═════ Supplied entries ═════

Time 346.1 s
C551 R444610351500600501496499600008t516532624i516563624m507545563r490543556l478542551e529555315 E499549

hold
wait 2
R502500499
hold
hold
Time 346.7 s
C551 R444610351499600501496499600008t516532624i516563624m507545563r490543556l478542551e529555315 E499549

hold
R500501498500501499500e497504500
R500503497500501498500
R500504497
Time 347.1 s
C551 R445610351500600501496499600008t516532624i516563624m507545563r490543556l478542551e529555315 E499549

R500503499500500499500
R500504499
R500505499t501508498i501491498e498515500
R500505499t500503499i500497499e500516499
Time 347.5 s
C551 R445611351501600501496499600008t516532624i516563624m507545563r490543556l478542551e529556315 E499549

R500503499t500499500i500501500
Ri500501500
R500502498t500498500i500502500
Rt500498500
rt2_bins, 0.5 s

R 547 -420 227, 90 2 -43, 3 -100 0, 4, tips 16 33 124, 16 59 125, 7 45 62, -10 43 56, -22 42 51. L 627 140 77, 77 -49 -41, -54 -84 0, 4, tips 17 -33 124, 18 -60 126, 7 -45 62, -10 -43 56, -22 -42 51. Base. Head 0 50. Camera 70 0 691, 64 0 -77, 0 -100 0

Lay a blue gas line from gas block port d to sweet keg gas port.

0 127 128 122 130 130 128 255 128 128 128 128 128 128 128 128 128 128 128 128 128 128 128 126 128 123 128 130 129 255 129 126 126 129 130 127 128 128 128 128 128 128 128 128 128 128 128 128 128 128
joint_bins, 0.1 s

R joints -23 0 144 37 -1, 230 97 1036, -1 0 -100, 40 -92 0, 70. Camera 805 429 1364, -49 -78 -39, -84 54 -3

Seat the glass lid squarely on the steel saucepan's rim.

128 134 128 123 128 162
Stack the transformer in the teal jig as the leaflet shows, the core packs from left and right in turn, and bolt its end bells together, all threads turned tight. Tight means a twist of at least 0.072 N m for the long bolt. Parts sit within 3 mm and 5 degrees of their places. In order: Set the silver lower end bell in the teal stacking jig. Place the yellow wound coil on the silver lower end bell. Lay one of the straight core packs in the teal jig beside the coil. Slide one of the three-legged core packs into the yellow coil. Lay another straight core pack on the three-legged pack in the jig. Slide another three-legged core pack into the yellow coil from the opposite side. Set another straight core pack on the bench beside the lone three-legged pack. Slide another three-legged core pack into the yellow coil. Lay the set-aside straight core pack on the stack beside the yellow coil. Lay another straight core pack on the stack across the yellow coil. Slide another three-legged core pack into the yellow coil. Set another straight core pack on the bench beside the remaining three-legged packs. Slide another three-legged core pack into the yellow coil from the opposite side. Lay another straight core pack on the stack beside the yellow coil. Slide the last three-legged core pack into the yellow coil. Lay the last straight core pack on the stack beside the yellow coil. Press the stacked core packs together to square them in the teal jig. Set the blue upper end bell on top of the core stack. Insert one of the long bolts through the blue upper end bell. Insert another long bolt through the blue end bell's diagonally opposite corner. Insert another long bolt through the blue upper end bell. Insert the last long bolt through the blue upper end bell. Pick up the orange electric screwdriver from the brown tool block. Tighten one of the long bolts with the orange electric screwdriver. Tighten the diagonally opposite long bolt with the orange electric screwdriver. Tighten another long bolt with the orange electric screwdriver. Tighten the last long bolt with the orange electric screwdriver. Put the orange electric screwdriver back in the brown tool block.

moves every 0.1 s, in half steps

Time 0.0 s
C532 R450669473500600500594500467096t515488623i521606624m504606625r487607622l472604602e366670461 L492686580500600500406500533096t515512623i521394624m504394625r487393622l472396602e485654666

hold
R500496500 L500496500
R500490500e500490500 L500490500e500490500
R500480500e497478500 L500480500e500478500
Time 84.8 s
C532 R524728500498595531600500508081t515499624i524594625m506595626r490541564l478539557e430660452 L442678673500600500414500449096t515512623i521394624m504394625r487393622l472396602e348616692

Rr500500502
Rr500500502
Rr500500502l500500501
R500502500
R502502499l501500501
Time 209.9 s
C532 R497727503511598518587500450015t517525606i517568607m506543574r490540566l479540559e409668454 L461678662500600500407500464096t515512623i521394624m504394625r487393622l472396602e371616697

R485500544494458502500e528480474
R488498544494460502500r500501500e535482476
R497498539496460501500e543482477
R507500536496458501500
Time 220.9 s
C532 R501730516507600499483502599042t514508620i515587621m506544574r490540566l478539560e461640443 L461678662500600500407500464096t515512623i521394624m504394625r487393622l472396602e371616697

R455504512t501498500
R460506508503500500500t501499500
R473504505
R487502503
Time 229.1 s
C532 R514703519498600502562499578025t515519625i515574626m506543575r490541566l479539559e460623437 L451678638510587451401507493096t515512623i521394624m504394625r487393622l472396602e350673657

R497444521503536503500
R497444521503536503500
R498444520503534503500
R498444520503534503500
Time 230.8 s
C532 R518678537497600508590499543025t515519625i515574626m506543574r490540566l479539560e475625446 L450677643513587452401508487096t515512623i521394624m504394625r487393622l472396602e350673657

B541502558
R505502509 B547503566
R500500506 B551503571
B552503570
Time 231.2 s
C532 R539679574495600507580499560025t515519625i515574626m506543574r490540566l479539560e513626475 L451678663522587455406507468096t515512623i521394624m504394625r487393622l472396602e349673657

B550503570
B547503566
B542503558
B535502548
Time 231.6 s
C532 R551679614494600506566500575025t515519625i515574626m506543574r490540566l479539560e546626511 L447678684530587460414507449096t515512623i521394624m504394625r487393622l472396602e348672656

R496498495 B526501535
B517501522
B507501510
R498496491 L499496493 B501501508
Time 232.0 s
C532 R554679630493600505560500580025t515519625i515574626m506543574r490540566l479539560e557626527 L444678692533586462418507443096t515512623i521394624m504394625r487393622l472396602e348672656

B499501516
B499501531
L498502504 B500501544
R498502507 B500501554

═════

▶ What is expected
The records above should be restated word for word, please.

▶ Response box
Time 346.1 s
C551 R444610351500600501496499600008t516532624i516563624m507545563r490543556l478542551e529555315 E499549

hold
wait 2
R502500499
hold
hold
Time 346.7 s
C551 R444610351499600501496499600008t516532624i516563624m507545563r490543556l478542551e529555315 E499549

hold
R500501498500501499500e497504500
R500503497500501498500
R500504497
Time 347.1 s
C551 R445610351500600501496499600008t516532624i516563624m507545563r490543556l478542551e529555315 E499549

R500503499500500499500
R500504499
R500505499t501508498i501491498e498515500
R500505499t500503499i500497499e500516499
Time 347.5 s
C551 R445611351501600501496499600008t516532624i516563624m507545563r490543556l478542551e529556315 E499549

R500503499t500499500i500501500
Ri500501500
R500502498t500498500i500502500
Rt500498500
rt2_bins, 0.5 s

R 547 -420 227, 90 2 -43, 3 -100 0, 4, tips 16 33 124, 16 59 125, 7 45 62, -10 43 56, -22 42 51. L 627 140 77, 77 -49 -41, -54 -84 0, 4, tips 17 -33 124, 18 -60 126, 7 -45 62, -10 -43 56, -22 -42 51. Base. Head 0 50. Camera 70 0 691, 64 0 -77, 0 -100 0

Lay a blue gas line from gas block port d to sweet keg gas port.

0 127 128 122 130 130 128 255 128 128 128 128 128 128 128 128 128 128 128 128 128 128 128 126 128 123 128 130 129 255 129 126 126 129 130 127 128 128 128 128 128 128 128 128 128 128 128 128 128 128
joint_bins, 0.1 s

R joints -23 0 144 37 -1, 230 97 1036, -1 0 -100, 40 -92 0, 70. Camera 805 429 1364, -49 -78 -39, -84 54 -3

Seat the glass lid squarely on the steel saucepan's rim.

128 134 128 123 128 162
Stack the transformer in the teal jig as the leaflet shows, the core packs from left and right in turn, and bolt its end bells together, all threads turned tight. Tight means a twist of at least 0.072 N m for the long bolt. Parts sit within 3 mm and 5 degrees of their places. In order: Set the silver lower end bell in the teal stacking jig. Place the yellow wound coil on the silver lower end bell. Lay one of the straight core packs in the teal jig beside the coil. Slide one of the three-legged core packs into the yellow coil. Lay another straight core pack on the three-legged pack in the jig. Slide another three-legged core pack into the yellow coil from the opposite side. Set another straight core pack on the bench beside the lone three-legged pack. Slide another three-legged core pack into the yellow coil. Lay the set-aside straight core pack on the stack beside the yellow coil. Lay another straight core pack on the stack across the yellow coil. Slide another three-legged core pack into the yellow coil. Set another straight core pack on the bench beside the remaining three-legged packs. Slide another three-legged core pack into the yellow coil from the opposite side. Lay another straight core pack on the stack beside the yellow coil. Slide the last three-legged core pack into the yellow coil. Lay the last straight core pack on the stack beside the yellow coil. Press the stacked core packs together to square them in the teal jig. Set the blue upper end bell on top of the core stack. Insert one of the long bolts through the blue upper end bell. Insert another long bolt through the blue end bell's diagonally opposite corner. Insert another long bolt through the blue upper end bell. Insert the last long bolt through the blue upper end bell. Pick up the orange electric screwdriver from the brown tool block. Tighten one of the long bolts with the orange electric screwdriver. Tighten the diagonally opposite long bolt with the orange electric screwdriver. Tighten another long bolt with the orange electric screwdriver. Tighten the last long bolt with the orange electric screwdriver. Put the orange electric screwdriver back in the brown tool block.

moves every 0.1 s, in half steps

Time 0.0 s
C532 R450669473500600500594500467096t515488623i521606624m504606625r487607622l472604602e366670461 L492686580500600500406500533096t515512623i521394624m504394625r487393622l472396602e485654666

hold
R500496500 L500496500
R500490500e500490500 L500490500e500490500
R500480500e497478500 L500480500e500478500
Time 84.8 s
C532 R524728500498595531600500508081t515499624i524594625m506595626r490541564l478539557e430660452 L442678673500600500414500449096t515512623i521394624m504394625r487393622l472396602e348616692

Rr500500502
Rr500500502
Rr500500502l500500501
R500502500
R502502499l501500501
Time 209.9 s
C532 R497727503511598518587500450015t517525606i517568607m506543574r490540566l479540559e409668454 L461678662500600500407500464096t515512623i521394624m504394625r487393622l472396602e371616697

R485500544494458502500e528480474
R488498544494460502500r500501500e535482476
R497498539496460501500e543482477
R507500536496458501500
Time 220.9 s
C532 R501730516507600499483502599042t514508620i515587621m506544574r490540566l478539560e461640443 L461678662500600500407500464096t515512623i521394624m504394625r487393622l472396602e371616697

R455504512t501498500
R460506508503500500500t501499500
R473504505
R487502503
Time 229.1 s
C532 R514703519498600502562499578025t515519625i515574626m506543575r490541566l479539559e460623437 L451678638510587451401507493096t515512623i521394624m504394625r487393622l472396602e350673657

R497444521503536503500
R497444521503536503500
R498444520503534503500
R498444520503534503500
Time 230.8 s
C532 R518678537497600508590499543025t515519625i515574626m506543574r490540566l479539560e475625446 L450677643513587452401508487096t515512623i521394624m504394625r487393622l472396602e350673657

B541502558
R505502509 B547503566
R500500506 B551503571
B552503570
Time 231.2 s
C532 R539679574495600507580499560025t515519625i515574626m506543574r490540566l479539560e513626475 L451678663522587455406507468096t515512623i521394624m504394625r487393622l472396602e349673657

B550503570
B547503566
B542503558
B535502548
Time 231.6 s
C532 R551679614494600506566500575025t515519625i515574626m506543574r490540566l479539560e546626511 L447678684530587460414507449096t515512623i521394624m504394625r487393622l472396602e348672656

R496498495 B526501535
B517501522
B507501510
R498496491 L499496493 B501501508
Time 232.0 s
C532 R554679630493600505560500580025t515519625i515574626m506543574r490540566l479539560e557626527 L444678692533586462418507443096t515512623i521394624m504394625r487393622l472396602e348672656

B499501516
B499501531
L498502504 B500501544
R498502507 B500501554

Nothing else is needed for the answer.